The Friends’ complaint, filed in state court Sept. 25, says the group correctly followed the process for beginning the initiative. If successful, the initiative would place Congress Square Plaza and 34 other publicly owned properties in the city’s Land Bank, and expand the types of property protected by it to include “urban open public spaces.”

The Land Bank protects designated open spaces with environmental or recreational values from development.

But the city rejected the Friends’ attempt, saying that such a citizens’ initiative would conflict with state and city law, which gives the City Council exclusive decision-making power in fiscal and administrative functions.

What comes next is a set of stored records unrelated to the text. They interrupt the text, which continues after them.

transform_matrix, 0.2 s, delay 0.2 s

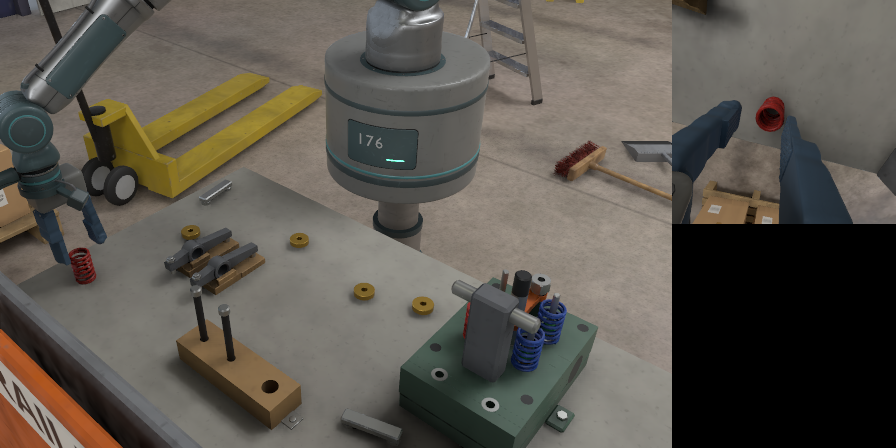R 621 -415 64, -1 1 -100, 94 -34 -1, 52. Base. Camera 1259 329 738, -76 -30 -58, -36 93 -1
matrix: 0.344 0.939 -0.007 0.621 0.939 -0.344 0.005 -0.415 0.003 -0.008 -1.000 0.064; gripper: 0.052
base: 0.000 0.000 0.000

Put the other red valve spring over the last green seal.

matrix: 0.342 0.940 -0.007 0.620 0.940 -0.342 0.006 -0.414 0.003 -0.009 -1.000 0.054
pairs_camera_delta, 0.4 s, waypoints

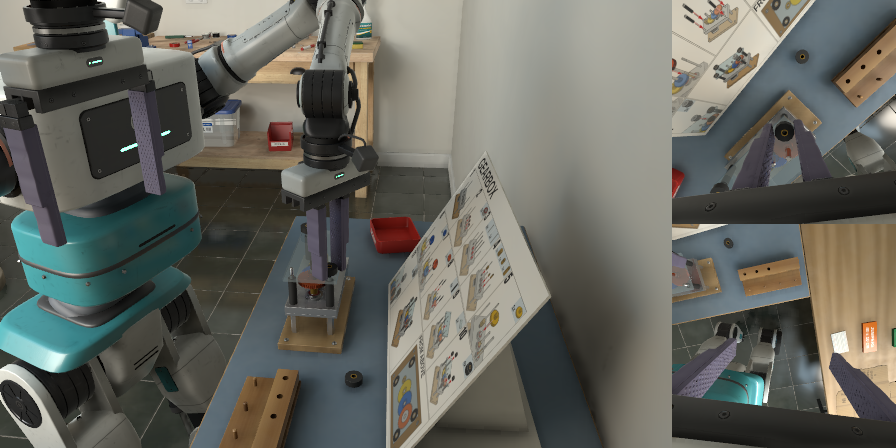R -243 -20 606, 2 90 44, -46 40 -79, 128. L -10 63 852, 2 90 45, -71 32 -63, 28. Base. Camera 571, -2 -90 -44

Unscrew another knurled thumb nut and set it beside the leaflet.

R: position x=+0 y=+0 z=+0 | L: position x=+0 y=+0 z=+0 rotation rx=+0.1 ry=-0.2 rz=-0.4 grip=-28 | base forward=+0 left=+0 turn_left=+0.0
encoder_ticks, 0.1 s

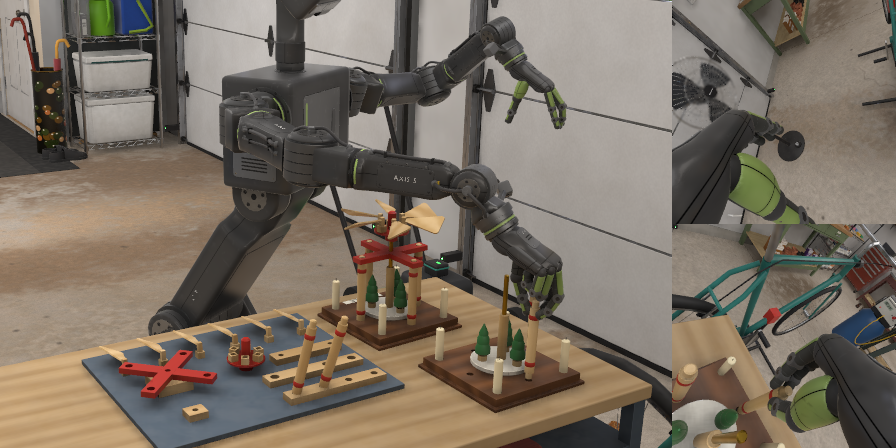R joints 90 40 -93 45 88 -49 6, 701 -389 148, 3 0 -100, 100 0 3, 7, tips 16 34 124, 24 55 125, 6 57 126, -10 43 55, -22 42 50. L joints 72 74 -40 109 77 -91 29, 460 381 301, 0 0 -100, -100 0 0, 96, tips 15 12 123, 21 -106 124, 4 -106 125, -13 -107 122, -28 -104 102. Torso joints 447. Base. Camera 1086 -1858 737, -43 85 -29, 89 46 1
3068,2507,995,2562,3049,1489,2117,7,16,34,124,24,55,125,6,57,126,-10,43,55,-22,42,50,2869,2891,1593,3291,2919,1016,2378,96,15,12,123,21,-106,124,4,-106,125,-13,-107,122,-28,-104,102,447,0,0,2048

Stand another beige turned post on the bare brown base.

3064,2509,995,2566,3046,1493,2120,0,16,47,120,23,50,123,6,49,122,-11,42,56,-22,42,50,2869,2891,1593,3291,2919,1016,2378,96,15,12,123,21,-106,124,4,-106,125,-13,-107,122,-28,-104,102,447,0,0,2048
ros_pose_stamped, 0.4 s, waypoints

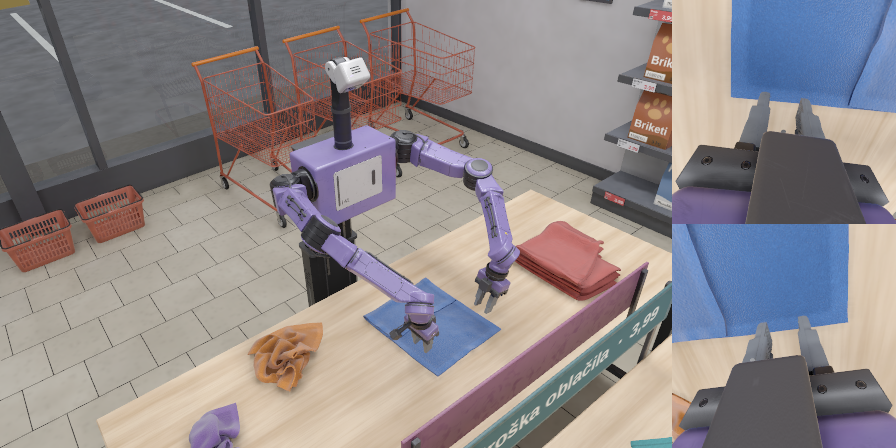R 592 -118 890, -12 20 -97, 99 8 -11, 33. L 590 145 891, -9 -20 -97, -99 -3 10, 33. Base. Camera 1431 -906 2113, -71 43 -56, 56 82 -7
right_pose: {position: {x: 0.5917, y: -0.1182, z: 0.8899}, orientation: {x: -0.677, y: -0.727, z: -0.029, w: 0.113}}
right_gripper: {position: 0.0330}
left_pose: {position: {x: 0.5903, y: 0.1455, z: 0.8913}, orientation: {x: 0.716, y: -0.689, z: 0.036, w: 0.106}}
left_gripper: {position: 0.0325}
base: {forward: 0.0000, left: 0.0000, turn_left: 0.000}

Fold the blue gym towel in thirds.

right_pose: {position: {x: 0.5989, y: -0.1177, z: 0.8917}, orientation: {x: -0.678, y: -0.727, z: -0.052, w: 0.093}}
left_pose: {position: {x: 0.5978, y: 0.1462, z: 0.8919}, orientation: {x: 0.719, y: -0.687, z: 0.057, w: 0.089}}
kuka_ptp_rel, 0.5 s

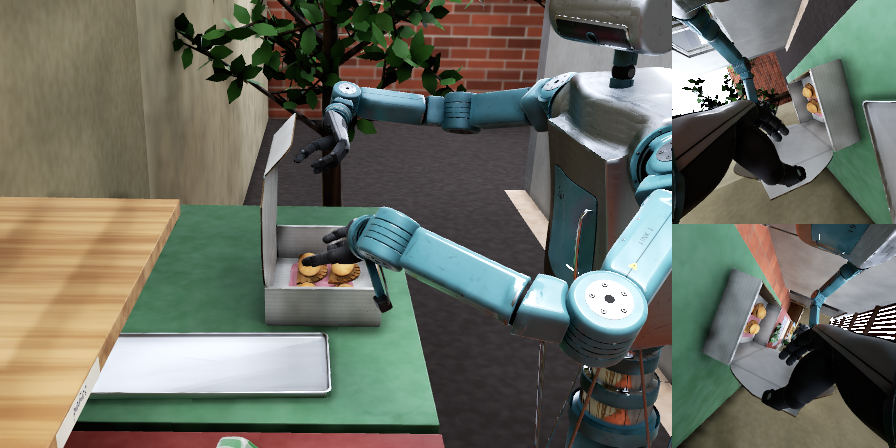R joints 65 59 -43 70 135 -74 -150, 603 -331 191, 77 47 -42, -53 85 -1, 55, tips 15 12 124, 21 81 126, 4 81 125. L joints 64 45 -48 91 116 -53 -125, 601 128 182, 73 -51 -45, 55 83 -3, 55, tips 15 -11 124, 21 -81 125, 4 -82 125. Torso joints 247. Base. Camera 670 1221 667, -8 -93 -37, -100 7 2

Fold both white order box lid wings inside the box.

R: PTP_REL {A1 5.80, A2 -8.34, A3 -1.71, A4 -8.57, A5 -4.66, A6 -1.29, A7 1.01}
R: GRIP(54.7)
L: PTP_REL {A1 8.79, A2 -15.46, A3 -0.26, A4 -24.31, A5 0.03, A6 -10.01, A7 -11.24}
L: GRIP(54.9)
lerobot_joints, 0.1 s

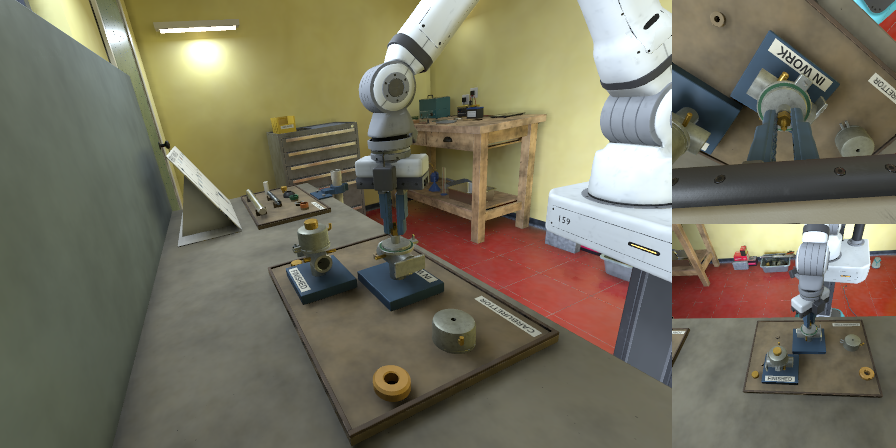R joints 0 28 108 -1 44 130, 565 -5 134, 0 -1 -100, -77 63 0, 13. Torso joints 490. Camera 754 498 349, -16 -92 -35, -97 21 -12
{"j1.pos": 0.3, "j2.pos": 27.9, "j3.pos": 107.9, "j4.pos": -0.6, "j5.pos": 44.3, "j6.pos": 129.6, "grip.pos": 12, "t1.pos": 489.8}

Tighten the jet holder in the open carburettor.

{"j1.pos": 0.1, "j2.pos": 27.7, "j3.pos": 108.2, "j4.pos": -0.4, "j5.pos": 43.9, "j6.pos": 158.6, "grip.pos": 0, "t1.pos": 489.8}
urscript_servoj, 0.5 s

The complaint calls the rejection “arbitrary, capricious, legally erroneous and unsupported by competent evidence in the record.” It asks the court to order the clerk to provide the petition forms necessary to begin the initiative.

The Friends would have to collect 1,500 signatures from registered voters to put the changes to a referendum.

The Friends have long opposed the pending sale of about two-thirds of the plaza to RockBridge Capital, the developer of the former Eastland Park Hotel on High Street. RockBridge plans to use the space to build a meeting and event facility that would adjoin the hotel, which is scheduled to open in December as the Westin Portland Harborview.

Oral arguments in the Friends’ case are scheduled to begin Thursday.